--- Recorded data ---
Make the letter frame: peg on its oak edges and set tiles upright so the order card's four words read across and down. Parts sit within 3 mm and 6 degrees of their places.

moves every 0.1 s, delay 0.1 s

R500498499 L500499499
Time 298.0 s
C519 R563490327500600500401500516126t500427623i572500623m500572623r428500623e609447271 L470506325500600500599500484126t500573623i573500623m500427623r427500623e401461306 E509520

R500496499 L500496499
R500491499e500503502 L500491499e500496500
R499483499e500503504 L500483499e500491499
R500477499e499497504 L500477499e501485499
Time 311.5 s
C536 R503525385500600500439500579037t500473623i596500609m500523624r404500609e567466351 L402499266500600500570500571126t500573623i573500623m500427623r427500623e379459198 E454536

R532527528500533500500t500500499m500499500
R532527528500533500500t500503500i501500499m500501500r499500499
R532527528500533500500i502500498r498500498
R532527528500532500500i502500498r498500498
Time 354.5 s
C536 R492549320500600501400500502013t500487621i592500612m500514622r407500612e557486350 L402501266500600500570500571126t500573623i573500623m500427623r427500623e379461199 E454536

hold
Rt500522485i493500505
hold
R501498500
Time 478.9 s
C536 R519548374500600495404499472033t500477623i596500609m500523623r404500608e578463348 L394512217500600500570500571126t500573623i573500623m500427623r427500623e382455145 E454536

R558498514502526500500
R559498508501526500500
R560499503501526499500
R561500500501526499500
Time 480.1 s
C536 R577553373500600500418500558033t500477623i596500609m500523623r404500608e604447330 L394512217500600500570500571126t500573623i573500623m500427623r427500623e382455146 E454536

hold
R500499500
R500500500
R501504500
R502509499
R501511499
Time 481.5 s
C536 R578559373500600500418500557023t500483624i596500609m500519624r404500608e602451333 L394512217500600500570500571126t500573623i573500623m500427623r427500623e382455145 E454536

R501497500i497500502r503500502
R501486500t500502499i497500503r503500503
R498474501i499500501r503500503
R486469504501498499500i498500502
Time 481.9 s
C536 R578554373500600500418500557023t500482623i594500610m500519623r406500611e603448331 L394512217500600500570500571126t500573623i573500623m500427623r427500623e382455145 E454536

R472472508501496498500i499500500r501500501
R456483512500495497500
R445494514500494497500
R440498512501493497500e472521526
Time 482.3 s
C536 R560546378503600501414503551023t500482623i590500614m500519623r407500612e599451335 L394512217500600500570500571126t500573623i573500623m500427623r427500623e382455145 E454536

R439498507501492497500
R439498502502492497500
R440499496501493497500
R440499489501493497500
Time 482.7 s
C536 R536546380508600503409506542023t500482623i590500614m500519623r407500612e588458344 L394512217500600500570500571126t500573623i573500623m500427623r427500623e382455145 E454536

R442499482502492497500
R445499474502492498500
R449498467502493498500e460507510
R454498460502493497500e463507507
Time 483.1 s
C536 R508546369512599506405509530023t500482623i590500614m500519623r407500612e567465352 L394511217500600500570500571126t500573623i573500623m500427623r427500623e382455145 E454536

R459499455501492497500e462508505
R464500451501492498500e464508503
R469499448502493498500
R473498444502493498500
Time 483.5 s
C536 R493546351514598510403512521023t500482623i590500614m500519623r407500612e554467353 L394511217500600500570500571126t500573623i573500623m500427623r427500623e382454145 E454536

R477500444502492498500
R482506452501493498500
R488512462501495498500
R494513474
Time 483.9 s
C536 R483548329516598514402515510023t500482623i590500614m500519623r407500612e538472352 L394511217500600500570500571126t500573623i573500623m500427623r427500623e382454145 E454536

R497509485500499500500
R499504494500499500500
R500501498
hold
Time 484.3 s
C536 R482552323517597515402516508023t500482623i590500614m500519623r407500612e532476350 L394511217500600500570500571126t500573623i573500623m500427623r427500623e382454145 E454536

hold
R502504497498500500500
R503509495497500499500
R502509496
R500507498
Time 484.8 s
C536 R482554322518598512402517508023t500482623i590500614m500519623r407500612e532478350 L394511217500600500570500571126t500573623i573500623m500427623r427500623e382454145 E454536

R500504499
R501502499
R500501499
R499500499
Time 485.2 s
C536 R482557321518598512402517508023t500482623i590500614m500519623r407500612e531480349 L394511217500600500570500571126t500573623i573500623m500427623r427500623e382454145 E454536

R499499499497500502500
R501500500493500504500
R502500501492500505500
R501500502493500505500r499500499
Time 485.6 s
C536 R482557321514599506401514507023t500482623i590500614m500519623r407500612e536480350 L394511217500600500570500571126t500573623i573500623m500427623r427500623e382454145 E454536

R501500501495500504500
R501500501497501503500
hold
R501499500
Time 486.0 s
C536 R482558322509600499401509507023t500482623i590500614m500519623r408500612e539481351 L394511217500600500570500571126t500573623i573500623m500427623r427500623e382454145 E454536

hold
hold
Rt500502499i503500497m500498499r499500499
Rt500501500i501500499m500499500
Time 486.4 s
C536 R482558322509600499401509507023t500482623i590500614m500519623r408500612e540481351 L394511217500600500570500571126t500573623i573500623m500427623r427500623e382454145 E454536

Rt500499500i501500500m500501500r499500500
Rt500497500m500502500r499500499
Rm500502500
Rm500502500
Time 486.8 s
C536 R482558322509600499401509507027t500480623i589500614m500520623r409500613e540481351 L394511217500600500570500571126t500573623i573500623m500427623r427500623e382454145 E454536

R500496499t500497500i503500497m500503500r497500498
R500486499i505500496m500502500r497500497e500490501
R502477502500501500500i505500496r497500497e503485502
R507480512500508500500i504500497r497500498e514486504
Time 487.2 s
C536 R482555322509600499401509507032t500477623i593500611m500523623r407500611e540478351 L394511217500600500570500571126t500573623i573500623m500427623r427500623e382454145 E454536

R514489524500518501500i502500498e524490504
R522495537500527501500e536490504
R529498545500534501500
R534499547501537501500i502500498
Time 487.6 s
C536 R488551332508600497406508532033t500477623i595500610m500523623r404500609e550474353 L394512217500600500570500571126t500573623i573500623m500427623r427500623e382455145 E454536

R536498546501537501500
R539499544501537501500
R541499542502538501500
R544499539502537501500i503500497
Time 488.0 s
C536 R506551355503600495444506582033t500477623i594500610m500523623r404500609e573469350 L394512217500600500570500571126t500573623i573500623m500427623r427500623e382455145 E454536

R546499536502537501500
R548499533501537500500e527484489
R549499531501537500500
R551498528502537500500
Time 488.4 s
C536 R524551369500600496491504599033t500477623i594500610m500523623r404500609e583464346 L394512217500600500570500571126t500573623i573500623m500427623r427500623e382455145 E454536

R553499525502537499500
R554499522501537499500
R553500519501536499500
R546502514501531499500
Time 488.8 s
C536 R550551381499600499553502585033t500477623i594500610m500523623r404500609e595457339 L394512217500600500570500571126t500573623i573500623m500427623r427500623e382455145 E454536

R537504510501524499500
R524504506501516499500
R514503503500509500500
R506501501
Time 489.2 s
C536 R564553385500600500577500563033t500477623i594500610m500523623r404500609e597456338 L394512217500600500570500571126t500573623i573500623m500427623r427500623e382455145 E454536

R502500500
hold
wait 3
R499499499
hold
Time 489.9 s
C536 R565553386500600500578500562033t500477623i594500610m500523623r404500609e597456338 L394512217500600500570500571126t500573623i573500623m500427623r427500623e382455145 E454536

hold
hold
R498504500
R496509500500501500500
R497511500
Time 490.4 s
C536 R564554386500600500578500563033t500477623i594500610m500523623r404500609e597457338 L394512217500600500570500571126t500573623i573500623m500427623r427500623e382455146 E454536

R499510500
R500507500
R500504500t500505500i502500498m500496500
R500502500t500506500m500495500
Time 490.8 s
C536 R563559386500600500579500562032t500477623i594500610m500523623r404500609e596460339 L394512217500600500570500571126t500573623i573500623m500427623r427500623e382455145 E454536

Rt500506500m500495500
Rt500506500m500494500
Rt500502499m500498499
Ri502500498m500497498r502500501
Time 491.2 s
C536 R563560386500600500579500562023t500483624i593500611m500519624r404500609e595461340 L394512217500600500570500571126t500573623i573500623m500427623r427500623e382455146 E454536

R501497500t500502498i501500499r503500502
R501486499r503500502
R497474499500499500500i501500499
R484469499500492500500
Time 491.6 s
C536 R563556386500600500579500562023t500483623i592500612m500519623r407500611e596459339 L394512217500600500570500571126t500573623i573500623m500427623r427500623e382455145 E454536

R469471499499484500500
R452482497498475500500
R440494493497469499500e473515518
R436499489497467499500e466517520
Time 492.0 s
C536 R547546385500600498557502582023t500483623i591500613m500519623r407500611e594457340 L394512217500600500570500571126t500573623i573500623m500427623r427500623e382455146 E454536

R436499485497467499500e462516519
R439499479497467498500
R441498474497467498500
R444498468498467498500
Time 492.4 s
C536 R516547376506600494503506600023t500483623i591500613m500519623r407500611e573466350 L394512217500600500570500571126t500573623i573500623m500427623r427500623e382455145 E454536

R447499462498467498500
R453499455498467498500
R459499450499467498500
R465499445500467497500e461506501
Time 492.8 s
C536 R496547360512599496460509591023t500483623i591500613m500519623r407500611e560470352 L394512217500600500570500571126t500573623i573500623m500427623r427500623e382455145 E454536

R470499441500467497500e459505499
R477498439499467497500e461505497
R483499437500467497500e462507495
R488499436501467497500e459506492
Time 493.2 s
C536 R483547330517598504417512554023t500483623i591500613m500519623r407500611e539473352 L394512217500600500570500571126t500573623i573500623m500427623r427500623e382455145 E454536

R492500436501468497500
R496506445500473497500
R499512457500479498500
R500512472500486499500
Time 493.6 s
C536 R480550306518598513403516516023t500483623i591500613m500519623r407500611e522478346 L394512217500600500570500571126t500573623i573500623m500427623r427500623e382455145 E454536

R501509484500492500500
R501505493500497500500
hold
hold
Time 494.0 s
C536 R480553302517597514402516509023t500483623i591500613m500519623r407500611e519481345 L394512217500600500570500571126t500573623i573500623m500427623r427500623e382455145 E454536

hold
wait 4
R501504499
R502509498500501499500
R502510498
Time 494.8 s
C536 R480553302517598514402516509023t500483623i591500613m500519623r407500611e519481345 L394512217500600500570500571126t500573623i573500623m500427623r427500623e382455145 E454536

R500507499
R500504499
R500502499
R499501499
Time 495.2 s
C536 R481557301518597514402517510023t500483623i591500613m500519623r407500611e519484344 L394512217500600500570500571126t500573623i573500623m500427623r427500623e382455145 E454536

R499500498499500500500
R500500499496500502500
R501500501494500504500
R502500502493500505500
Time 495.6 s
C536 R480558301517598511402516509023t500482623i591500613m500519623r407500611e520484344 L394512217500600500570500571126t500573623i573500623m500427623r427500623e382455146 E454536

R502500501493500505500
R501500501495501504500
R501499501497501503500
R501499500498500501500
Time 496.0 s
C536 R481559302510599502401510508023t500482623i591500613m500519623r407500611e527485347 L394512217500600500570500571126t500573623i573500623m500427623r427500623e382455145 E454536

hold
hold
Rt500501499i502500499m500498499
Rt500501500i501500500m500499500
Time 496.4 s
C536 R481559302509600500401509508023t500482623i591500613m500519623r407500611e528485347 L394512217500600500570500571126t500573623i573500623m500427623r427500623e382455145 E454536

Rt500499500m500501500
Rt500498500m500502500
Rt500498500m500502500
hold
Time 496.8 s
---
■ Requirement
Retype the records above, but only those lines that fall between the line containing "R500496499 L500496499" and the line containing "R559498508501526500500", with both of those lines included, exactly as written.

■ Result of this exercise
R500496499 L500496499
R500491499e500503502 L500491499e500496500
R499483499e500503504 L500483499e500491499
R500477499e499497504 L500477499e501485499
Time 311.5 s
C536 R503525385500600500439500579037t500473623i596500609m500523624r404500609e567466351 L402499266500600500570500571126t500573623i573500623m500427623r427500623e379459198 E454536

R532527528500533500500t500500499m500499500
R532527528500533500500t500503500i501500499m500501500r499500499
R532527528500533500500i502500498r498500498
R532527528500532500500i502500498r498500498
Time 354.5 s
C536 R492549320500600501400500502013t500487621i592500612m500514622r407500612e557486350 L402501266500600500570500571126t500573623i573500623m500427623r427500623e379461199 E454536

hold
Rt500522485i493500505
hold
R501498500
Time 478.9 s
C536 R519548374500600495404499472033t500477623i596500609m500523623r404500608e578463348 L394512217500600500570500571126t500573623i573500623m500427623r427500623e382455145 E454536

R558498514502526500500
R559498508501526500500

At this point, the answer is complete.